It’s a wet, dark Monday evening. You were up at the crack of dawn for work. It was a heavy weekend. You feel a cold coming on. What better way to revive yourself then than “a night of noise, drone and floppy disks” in a crumbling south London backstreet boozer courtesy of Diskette Etikette Rekords, a label that brings you the rejuvenating likes of grindcore, powerviolence and low bit exclusively via the medium of 3.5in floppy disk. Ask your dad about them.
Shuffling into the damp, dark environs on The Grosvenor’s backroom, the first thing we’re struck by is the tall, lithe figure of Sindre Bjerga awkwardly crouched down by an amplifier. While his pose may look uncomfortable, the expression on his face is anything but as he deftly flicks dials and switches with a look of both absorption and serenity upon his phizog.
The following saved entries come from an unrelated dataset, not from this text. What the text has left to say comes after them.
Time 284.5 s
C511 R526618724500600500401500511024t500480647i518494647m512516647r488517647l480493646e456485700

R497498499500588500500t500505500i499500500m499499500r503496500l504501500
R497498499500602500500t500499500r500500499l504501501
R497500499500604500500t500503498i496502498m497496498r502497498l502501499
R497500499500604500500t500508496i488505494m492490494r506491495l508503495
The juxtaposition of the Norwegian’s figure and features matches that of his music, as he seemingly wrestles with sheets of spiteful static and frenetic frequencies, and yet somehow transcends the scree by dropping in crisp yet calming snippets of radio broadcasts. The dulcet tones are almost a form of peaceful protest against the malevolent dominance of the dirge. Sindre Bjerga, then - the Ghandi of drone? Zebra Mu, also known as Norwich-based sound artist Michael Ridge, cuts a far less striking figure as he gets up in front of the small but growing audience. However, once he has taken a seat at what looks like an operating table for consumer electronics, he quickly shows demonstrates that you don’t need to make much of an entrance when you have the power to melt minds, fry faces and annihilate eardrums at the tips of your fingers.
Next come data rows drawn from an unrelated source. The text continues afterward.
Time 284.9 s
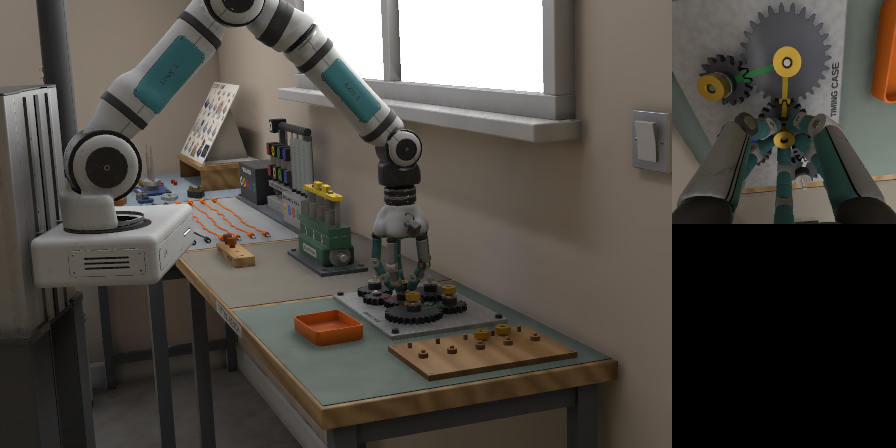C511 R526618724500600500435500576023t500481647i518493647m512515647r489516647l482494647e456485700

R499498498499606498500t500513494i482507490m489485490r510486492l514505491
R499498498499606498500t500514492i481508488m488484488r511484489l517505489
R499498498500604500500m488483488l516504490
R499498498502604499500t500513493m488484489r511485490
Ridge sets about concocting a soundscape that brings to mind a million digital seagulls being flamethrowered to death, before piling on bassy burps and the electronic apocalypse version of scratching, using nothing but the circuit-based detritus that lays before him. As the ears in the room begin to grow accustomed to the shock and awe, Ridge takes a handful of the chain that’s hanging about his neck and begins to grind it into his table of tricks. The dude now has a digital death metal band in the palm of his hand, and builds his brouhaha into a wall of noise that almost renders rational thought irrelevant. It’s not an easy listen by any means, but fuck me its invigorating.
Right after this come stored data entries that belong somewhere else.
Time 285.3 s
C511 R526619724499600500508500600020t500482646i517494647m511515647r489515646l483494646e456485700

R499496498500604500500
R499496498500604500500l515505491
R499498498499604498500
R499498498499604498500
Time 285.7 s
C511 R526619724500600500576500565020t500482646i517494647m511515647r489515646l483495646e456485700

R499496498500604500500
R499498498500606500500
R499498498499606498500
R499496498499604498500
Following that crescendo, the next act see the show lose its momentum somewhat. Star Turbine are a duo comprising of Sindre Bjerga and Danish multi-instrumentalist Claus Poulsen, and their sound is firmly located in the ambient end of drone. Bejerga dials down the underlying menace of his solo work here, stitching together instead an uneven rug of fidgety atmospherics and undulating electronica on to which Poulsen spreads wondering, reverb-laden guitar. There is no doubt something engagingly ghostly about what they do, while the vigorous, relatively anthemic climax to their set indicates they’re more than a one trick pony, but tonight they were something of a seahorse out of water. The same cannot be said of Sly & The Family Drone, who own the room before they’ve even begun playing, primarily because they take over half of it with an array of drums and benches occupied by the kind of mechanical mutants their brethren keep the company of. Sly describe what they do as “bacchanalian tribalism”, and that doesn’t seem to be a bad place to start painting a picture of their set tonight, which kicks off with one member seemingly operating some kind of switchboard with his head, rapidly followed by their frontman, so much as they have one, stripping down to his undercrackers quicker than you can say “Prince Harry”.
Sound wise, they take Battles’ ‘Atlas’ as a starting point, but use beats far less conventional as a foundation on which to build an unsteady sonic structure of distorted bass, shrieking, hissing electronics and heavily treated vocals that is unsettling yet hypnotic. Two members of Sly begin unravelling a tape, winding it around the crowd, which surrounds them, drawing us closer. As the clattering, steady beat and pulsating electronics begin to build, drums and cymbals are handed out to the audience, who are urged to join in. The compulsion to become part of a band that’s all audience, or an audience that’s all band, is too much even for this seasoned cynic, and we crash and smash our way to a triumphant and therapeutic finale that dances on the grave of any notion that avant garde music goes hand in hand with elitism.
So, the Diskette Eitikette etiquette is that there is no etiquette, as it turns out.